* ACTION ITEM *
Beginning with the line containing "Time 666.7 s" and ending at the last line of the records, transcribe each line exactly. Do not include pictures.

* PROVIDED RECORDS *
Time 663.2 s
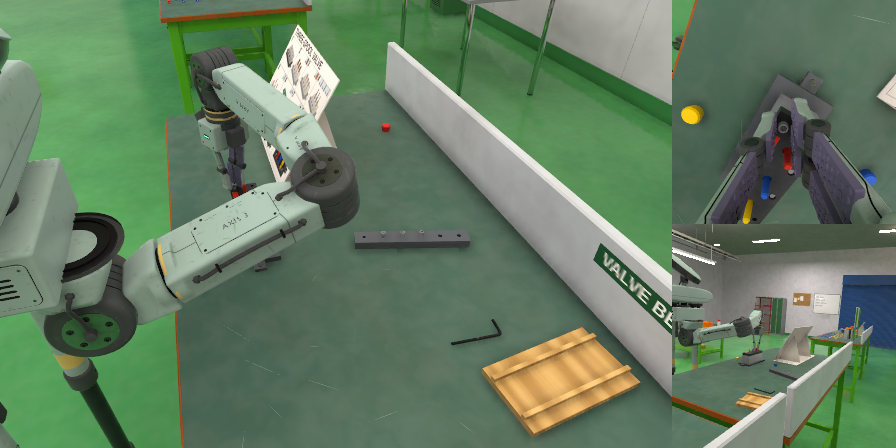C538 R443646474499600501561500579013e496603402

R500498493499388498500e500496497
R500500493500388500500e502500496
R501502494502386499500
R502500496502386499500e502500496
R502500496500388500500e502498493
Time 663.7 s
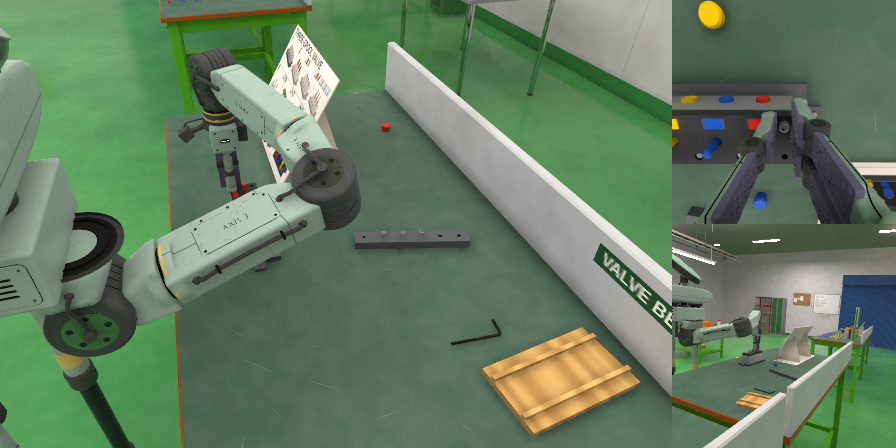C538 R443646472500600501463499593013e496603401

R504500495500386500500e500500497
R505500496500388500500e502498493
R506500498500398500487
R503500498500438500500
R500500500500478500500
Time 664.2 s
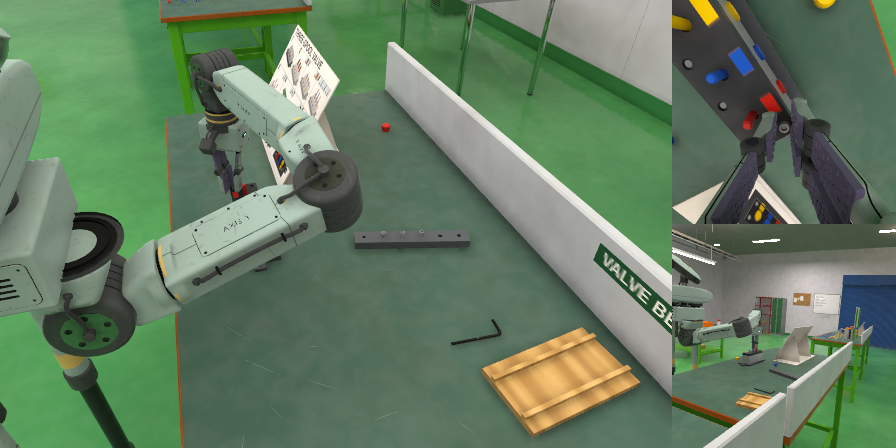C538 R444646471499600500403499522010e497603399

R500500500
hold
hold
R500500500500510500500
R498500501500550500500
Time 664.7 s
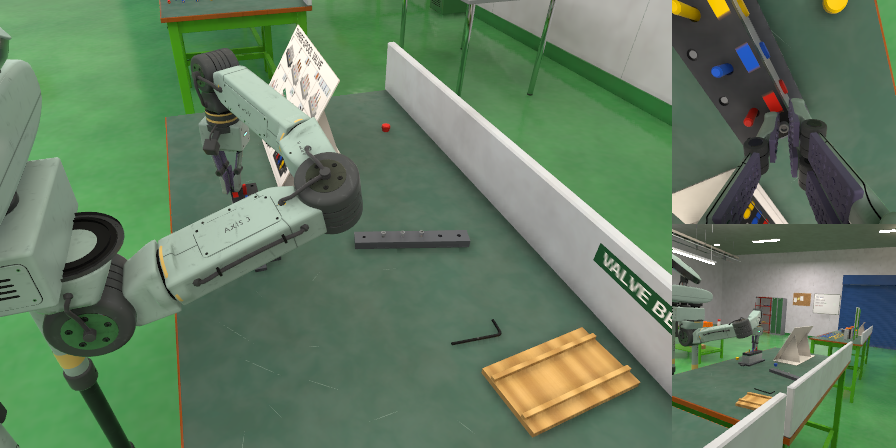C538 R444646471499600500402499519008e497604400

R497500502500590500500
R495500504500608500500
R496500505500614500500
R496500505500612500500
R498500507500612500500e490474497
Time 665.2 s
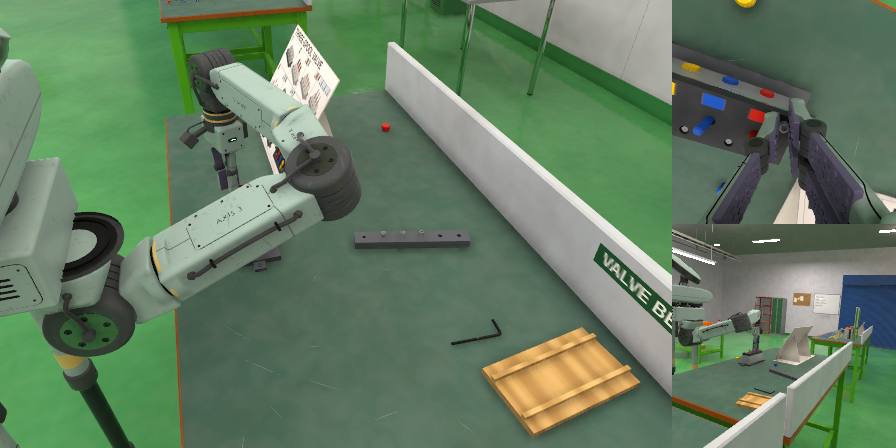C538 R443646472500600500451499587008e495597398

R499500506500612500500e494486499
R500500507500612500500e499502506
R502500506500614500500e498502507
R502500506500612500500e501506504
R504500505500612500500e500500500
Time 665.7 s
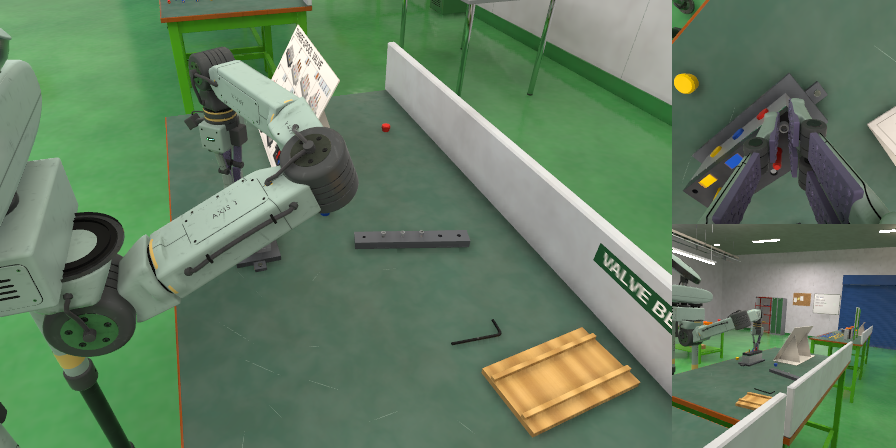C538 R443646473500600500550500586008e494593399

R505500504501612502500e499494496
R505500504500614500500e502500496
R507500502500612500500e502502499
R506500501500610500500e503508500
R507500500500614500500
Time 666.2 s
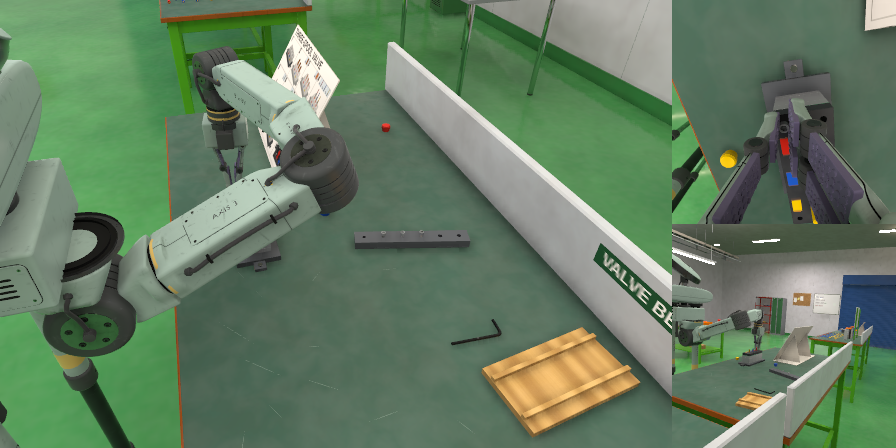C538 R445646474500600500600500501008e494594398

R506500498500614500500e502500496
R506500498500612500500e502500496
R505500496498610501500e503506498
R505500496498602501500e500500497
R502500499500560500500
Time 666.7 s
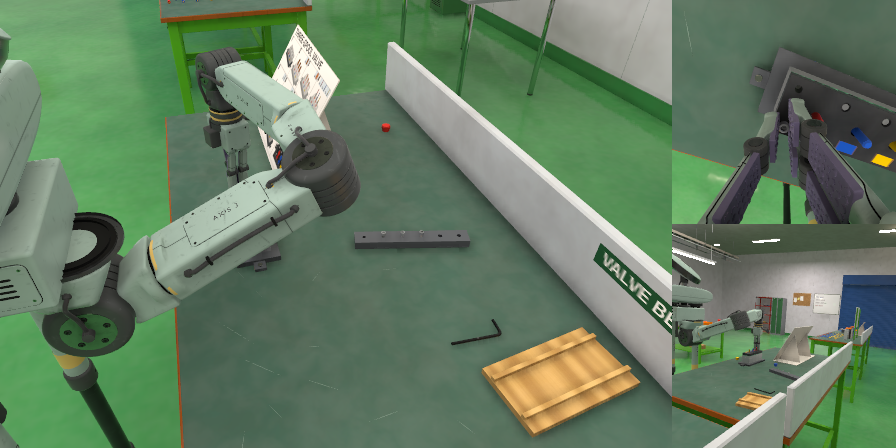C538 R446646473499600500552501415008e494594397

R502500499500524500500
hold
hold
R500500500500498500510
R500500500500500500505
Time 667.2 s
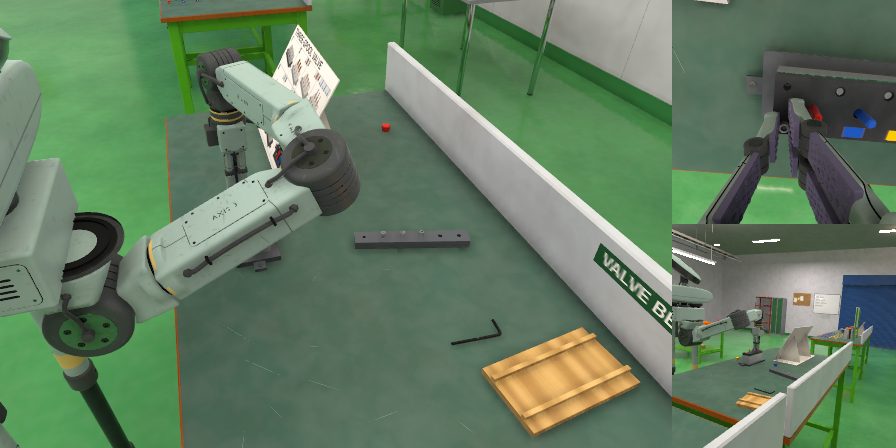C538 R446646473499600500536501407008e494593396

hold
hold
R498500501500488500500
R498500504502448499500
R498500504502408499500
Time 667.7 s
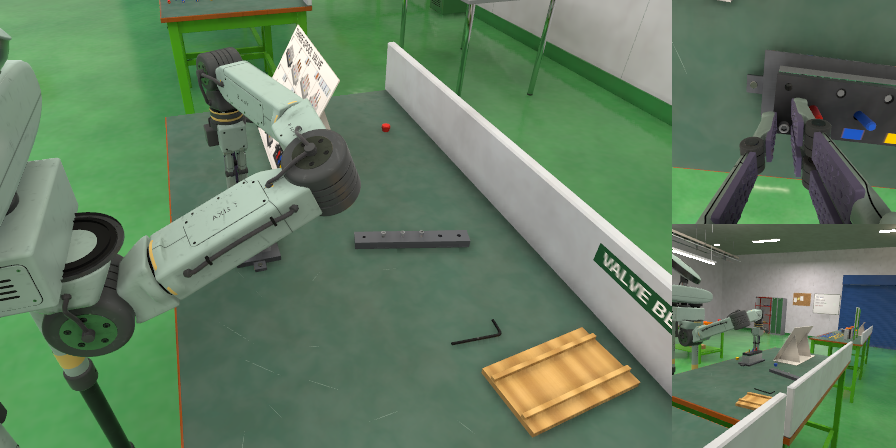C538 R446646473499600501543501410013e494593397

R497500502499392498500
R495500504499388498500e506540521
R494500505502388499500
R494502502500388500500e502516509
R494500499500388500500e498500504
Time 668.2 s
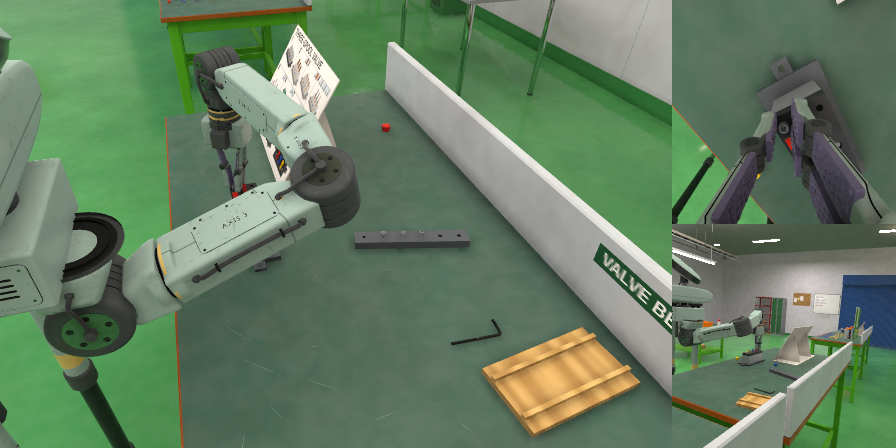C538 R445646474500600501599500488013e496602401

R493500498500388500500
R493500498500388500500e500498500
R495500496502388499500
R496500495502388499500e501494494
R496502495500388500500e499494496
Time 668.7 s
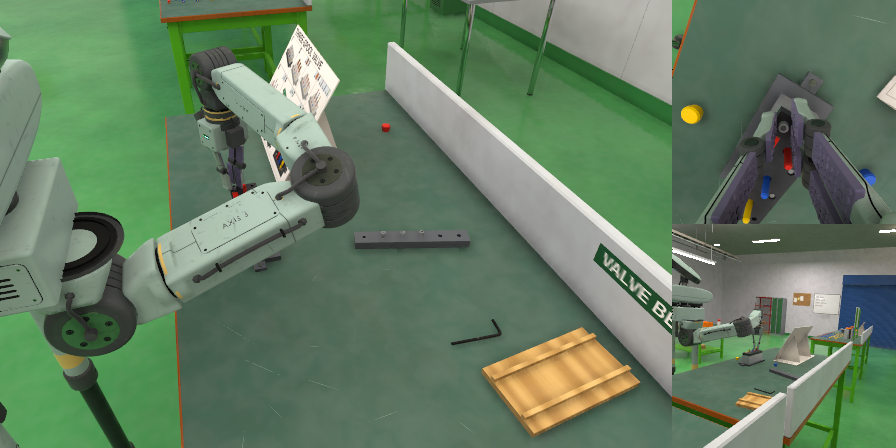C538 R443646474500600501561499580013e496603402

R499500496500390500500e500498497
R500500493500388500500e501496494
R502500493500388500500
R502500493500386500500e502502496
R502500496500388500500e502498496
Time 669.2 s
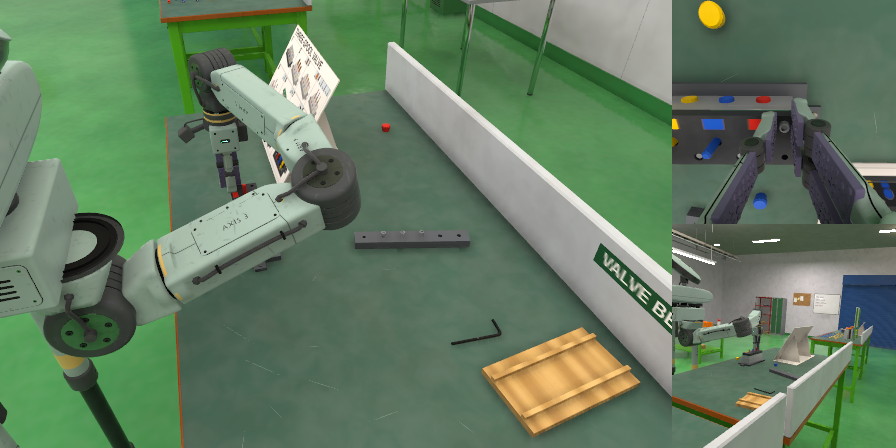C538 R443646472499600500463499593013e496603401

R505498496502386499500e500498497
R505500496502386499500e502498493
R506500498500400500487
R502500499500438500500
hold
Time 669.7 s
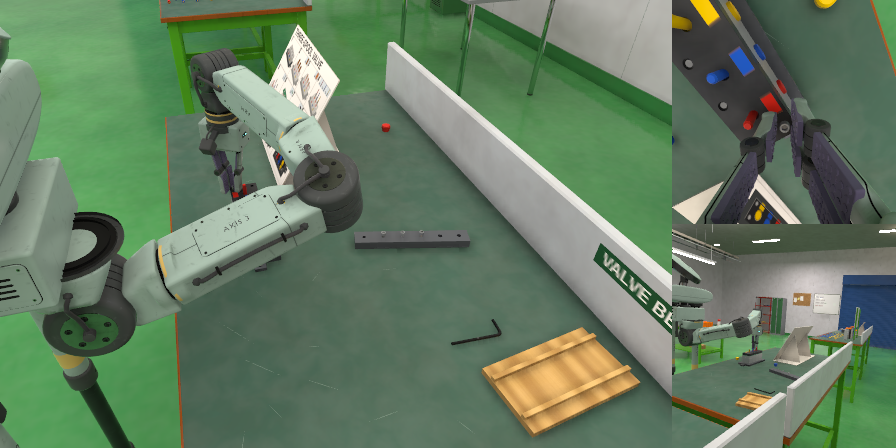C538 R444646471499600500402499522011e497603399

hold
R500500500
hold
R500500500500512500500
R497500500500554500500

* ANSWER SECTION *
Time 666.7 s
C538 R446646473499600500552501415008e494594397

R502500499500524500500
hold
hold
R500500500500498500510
R500500500500500500505
Time 667.2 s
C538 R446646473499600500536501407008e494593396

hold
hold
R498500501500488500500
R498500504502448499500
R498500504502408499500
Time 667.7 s
C538 R446646473499600501543501410013e494593397

R497500502499392498500
R495500504499388498500e506540521
R494500505502388499500
R494502502500388500500e502516509
R494500499500388500500e498500504
Time 668.2 s
C538 R445646474500600501599500488013e496602401

R493500498500388500500
R493500498500388500500e500498500
R495500496502388499500
R496500495502388499500e501494494
R496502495500388500500e499494496
Time 668.7 s
C538 R443646474500600501561499580013e496603402

R499500496500390500500e500498497
R500500493500388500500e501496494
R502500493500388500500
R502500493500386500500e502502496
R502500496500388500500e502498496
Time 669.2 s
C538 R443646472499600500463499593013e496603401

R505498496502386499500e500498497
R505500496502386499500e502498493
R506500498500400500487
R502500499500438500500
hold
Time 669.7 s
C538 R444646471499600500402499522011e497603399

hold
R500500500
hold
R500500500500512500500
R497500500500554500500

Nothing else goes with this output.